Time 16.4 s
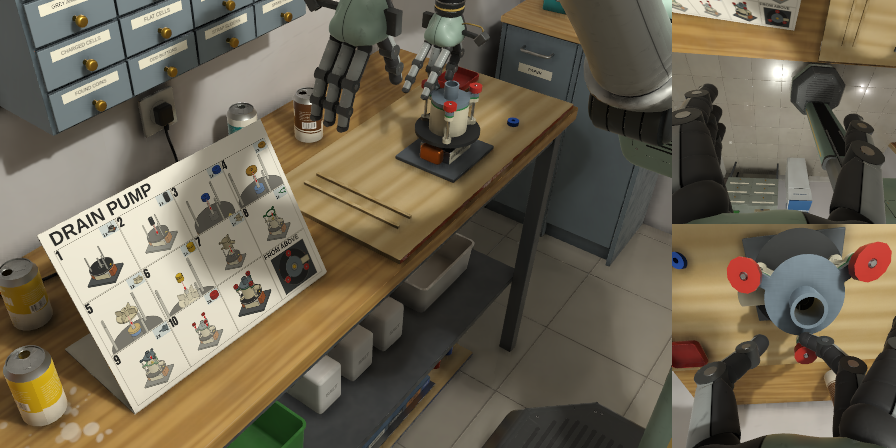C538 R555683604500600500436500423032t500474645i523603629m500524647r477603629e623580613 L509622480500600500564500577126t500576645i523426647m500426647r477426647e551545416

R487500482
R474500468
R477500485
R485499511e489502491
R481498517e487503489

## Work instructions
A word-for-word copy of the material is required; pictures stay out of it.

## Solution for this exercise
Time 16.4 s
C538 R555683604500600500436500423032t500474645i523603629m500524647r477603629e623580613 L509622480500600500564500577126t500576645i523426647m500426647r477426647e551545416

R487500482
R474500468
R477500485
R485499511e489502491
R481498517e487503489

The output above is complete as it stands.